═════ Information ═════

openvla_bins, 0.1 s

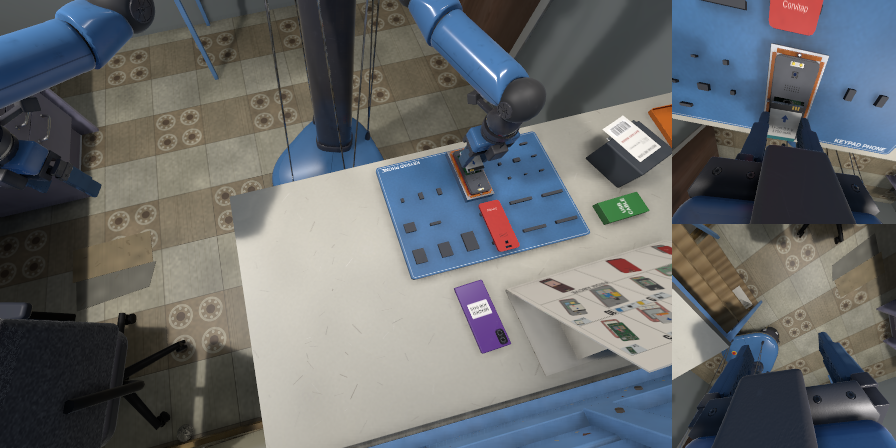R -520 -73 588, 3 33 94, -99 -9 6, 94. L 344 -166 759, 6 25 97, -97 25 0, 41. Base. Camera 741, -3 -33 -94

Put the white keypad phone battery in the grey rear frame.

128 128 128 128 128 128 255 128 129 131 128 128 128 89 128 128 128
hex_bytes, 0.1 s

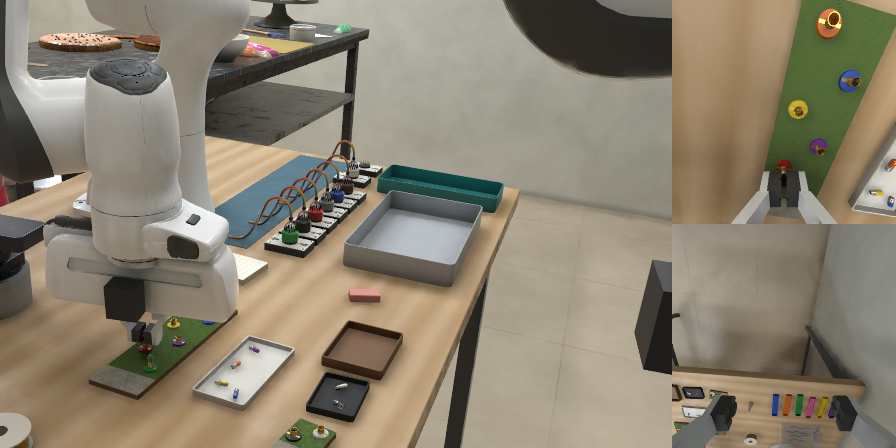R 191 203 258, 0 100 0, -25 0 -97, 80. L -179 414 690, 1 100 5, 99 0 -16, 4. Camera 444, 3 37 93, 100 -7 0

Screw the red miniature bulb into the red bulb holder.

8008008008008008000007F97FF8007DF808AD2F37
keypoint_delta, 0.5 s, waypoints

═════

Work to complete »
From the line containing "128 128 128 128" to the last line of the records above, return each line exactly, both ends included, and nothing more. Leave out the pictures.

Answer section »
128 128 128 128 128 128 255 128 129 131 128 128 128 89 128 128 128
hex_bytes, 0.1 s

R 191 203 258, 0 100 0, -25 0 -97, 80. L -179 414 690, 1 100 5, 99 0 -16, 4. Camera 444, 3 37 93, 100 -7 0

Screw the red miniature bulb into the red bulb holder.

8008008008008008000007F97FF8007DF808AD2F37
keypoint_delta, 0.5 s, waypoints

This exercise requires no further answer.